Lecture Theatre 2, Computer Laboratory, William Gates Building

This talk presents a low-cost approach to optical side-channel attacks on secure semiconductor chips. By using an inexpensive CCD camera to monitor the emission from operating chip, information stored in SRAM, EEPROM and Flash was successfully recovered. Initially demonstrated on a 0.9-micron microcontroller, this technique was later adapted for a 0.13-micron secure FPGA with AES decryption engine used for code protection. This shows the danger of optical emission analysis attacks to modern deep-submicron chips. Optical emissions from an operating chip also have a good correlation with power analysis traces and can therefore be used to estimate the contribution of different areas within the chip. Optical emission analysis can also be used for partial reverse engineering of the chip structure by spotting the active areas.

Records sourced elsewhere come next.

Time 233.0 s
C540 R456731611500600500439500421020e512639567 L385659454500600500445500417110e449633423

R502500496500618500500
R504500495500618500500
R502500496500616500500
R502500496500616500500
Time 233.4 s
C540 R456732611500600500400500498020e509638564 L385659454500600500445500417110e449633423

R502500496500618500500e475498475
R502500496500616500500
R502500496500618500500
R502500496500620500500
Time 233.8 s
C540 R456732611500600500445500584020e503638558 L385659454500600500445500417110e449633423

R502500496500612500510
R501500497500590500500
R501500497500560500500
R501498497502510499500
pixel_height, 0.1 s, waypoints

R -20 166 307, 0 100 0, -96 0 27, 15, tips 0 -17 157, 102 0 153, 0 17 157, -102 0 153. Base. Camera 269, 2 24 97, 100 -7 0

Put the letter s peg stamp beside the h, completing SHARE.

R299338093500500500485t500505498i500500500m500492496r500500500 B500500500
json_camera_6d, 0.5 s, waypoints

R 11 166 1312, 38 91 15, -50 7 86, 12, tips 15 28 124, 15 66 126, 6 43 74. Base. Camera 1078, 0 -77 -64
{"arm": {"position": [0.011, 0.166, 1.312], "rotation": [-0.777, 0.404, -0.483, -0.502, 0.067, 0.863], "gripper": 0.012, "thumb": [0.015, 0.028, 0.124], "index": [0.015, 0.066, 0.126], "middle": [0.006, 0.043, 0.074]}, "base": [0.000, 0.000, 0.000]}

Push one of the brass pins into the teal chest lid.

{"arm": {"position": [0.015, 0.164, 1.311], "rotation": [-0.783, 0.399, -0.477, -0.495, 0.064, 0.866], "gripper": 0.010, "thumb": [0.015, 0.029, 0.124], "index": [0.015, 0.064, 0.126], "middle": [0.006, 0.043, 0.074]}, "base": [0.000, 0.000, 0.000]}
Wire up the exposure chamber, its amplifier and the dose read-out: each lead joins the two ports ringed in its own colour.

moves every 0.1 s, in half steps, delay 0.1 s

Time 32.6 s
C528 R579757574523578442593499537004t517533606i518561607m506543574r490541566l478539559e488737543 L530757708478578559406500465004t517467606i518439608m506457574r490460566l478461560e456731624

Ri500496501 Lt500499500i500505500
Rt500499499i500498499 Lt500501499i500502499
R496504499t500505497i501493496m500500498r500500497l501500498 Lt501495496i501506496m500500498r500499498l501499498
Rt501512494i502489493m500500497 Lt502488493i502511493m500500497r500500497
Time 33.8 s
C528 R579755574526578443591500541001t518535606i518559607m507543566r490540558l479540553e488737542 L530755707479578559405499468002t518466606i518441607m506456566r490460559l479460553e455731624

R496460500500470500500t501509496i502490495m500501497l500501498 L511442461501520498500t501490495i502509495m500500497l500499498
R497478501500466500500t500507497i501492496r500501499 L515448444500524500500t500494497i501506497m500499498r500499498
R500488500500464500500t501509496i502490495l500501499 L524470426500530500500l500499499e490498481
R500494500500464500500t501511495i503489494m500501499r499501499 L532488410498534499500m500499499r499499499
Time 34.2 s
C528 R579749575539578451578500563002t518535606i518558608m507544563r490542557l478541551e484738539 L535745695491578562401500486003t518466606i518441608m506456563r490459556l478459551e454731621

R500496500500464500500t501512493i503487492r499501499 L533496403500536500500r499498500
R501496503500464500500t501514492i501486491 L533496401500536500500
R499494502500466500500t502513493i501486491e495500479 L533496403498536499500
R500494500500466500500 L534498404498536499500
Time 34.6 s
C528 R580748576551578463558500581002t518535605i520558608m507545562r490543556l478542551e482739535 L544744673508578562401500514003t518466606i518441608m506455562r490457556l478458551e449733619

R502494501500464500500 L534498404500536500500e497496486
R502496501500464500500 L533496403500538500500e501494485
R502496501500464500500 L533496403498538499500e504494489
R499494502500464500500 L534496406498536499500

This can assist in carrying out optical fault injection attacks later, thereby saving the time otherwise required for exhaustive search. Practical limits for optical emission analysis in terms of sample preparation, operating conditions and chip technology will be discussed. Like with the introduction of probing attacks in the mid-1990s, power analysis attacks in the late 1990s and optical injection attacks in the early 2000s, optical emission attacks will very likely result in the need to introduce new countermeasures during the design of semiconductor chips.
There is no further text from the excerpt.